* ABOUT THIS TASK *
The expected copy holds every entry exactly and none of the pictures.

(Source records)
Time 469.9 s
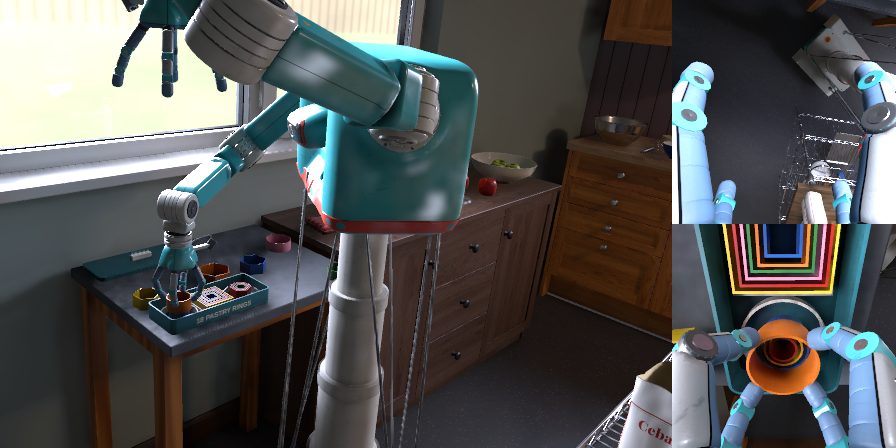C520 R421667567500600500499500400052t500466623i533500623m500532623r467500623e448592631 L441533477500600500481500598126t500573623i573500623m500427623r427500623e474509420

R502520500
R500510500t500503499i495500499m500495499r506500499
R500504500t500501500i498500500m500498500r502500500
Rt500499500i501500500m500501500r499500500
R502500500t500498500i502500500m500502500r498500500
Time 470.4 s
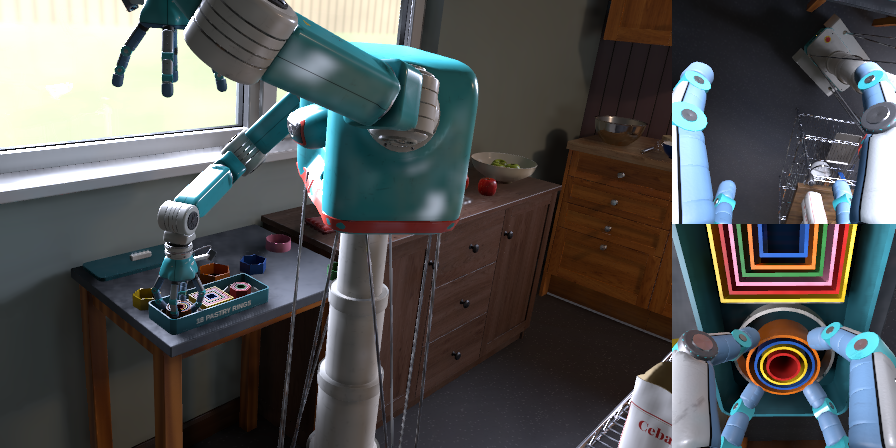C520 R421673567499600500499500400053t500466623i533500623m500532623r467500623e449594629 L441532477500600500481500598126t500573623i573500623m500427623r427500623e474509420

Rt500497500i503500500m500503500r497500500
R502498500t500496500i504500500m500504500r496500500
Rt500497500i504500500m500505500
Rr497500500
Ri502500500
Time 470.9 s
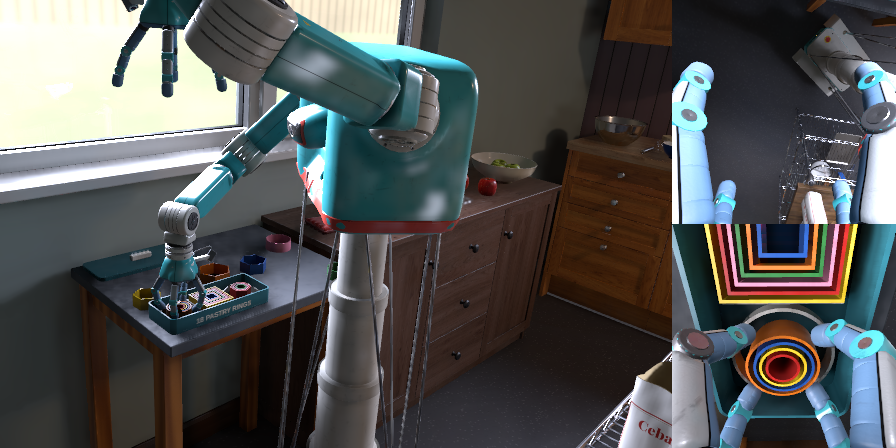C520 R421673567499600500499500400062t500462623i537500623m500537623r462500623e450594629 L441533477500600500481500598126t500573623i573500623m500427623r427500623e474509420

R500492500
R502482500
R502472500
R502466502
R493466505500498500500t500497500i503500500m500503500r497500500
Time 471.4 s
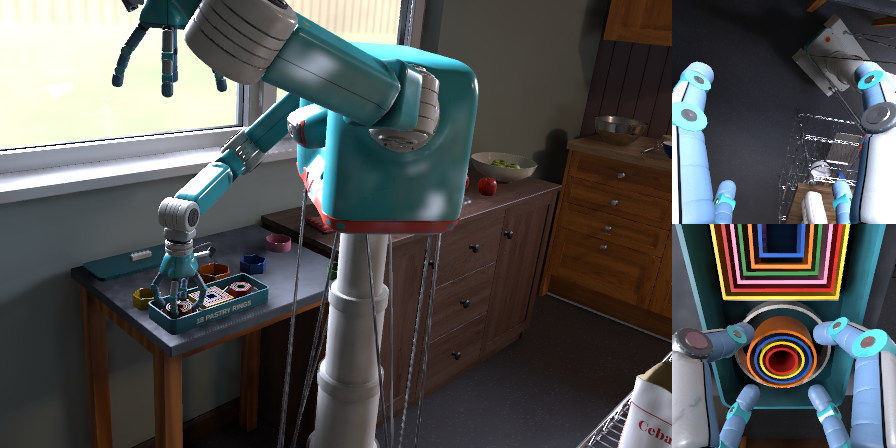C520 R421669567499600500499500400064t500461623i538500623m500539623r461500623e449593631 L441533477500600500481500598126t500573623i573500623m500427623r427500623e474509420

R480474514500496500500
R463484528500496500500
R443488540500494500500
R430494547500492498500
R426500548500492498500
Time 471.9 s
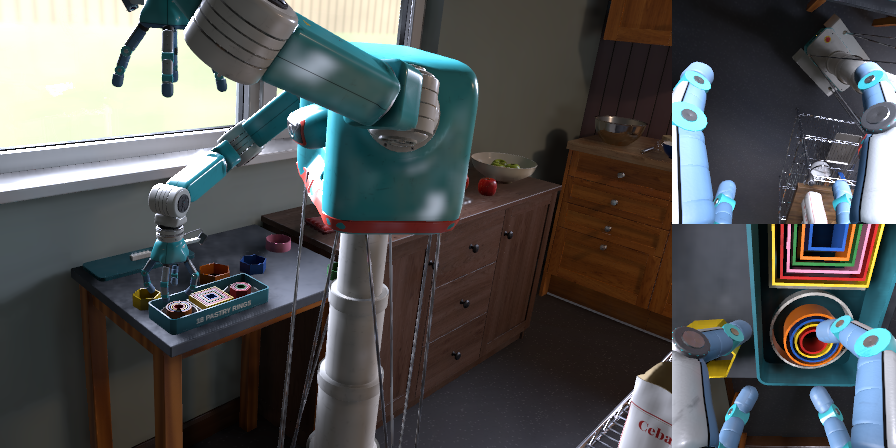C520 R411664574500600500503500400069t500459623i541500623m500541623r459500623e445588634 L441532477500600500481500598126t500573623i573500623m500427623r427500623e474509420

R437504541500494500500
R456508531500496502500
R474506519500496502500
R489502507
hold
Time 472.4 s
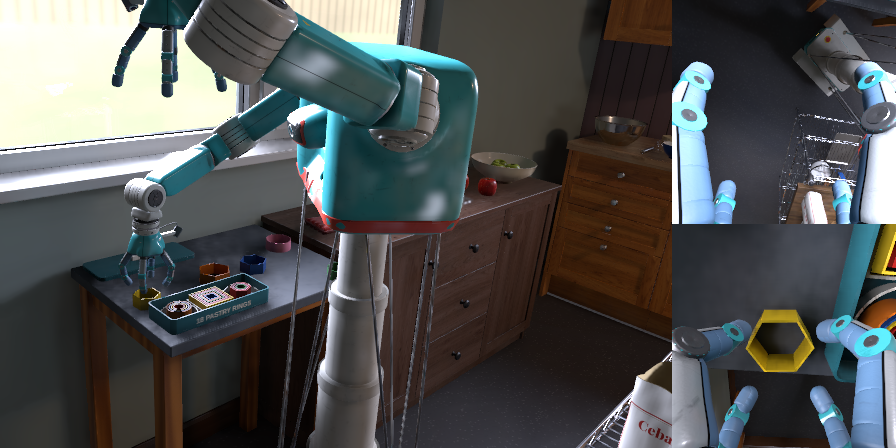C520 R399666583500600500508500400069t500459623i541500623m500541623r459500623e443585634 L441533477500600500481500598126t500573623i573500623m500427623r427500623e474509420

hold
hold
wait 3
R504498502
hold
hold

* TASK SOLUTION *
Time 469.9 s
C520 R421667567500600500499500400052t500466623i533500623m500532623r467500623e448592631 L441533477500600500481500598126t500573623i573500623m500427623r427500623e474509420

R502520500
R500510500t500503499i495500499m500495499r506500499
R500504500t500501500i498500500m500498500r502500500
Rt500499500i501500500m500501500r499500500
R502500500t500498500i502500500m500502500r498500500
Time 470.4 s
C520 R421673567499600500499500400053t500466623i533500623m500532623r467500623e449594629 L441532477500600500481500598126t500573623i573500623m500427623r427500623e474509420

Rt500497500i503500500m500503500r497500500
R502498500t500496500i504500500m500504500r496500500
Rt500497500i504500500m500505500
Rr497500500
Ri502500500
Time 470.9 s
C520 R421673567499600500499500400062t500462623i537500623m500537623r462500623e450594629 L441533477500600500481500598126t500573623i573500623m500427623r427500623e474509420

R500492500
R502482500
R502472500
R502466502
R493466505500498500500t500497500i503500500m500503500r497500500
Time 471.4 s
C520 R421669567499600500499500400064t500461623i538500623m500539623r461500623e449593631 L441533477500600500481500598126t500573623i573500623m500427623r427500623e474509420

R480474514500496500500
R463484528500496500500
R443488540500494500500
R430494547500492498500
R426500548500492498500
Time 471.9 s
C520 R411664574500600500503500400069t500459623i541500623m500541623r459500623e445588634 L441532477500600500481500598126t500573623i573500623m500427623r427500623e474509420

R437504541500494500500
R456508531500496502500
R474506519500496502500
R489502507
hold
Time 472.4 s
C520 R399666583500600500508500400069t500459623i541500623m500541623r459500623e443585634 L441533477500600500481500598126t500573623i573500623m500427623r427500623e474509420

hold
hold
wait 3
R504498502
hold
hold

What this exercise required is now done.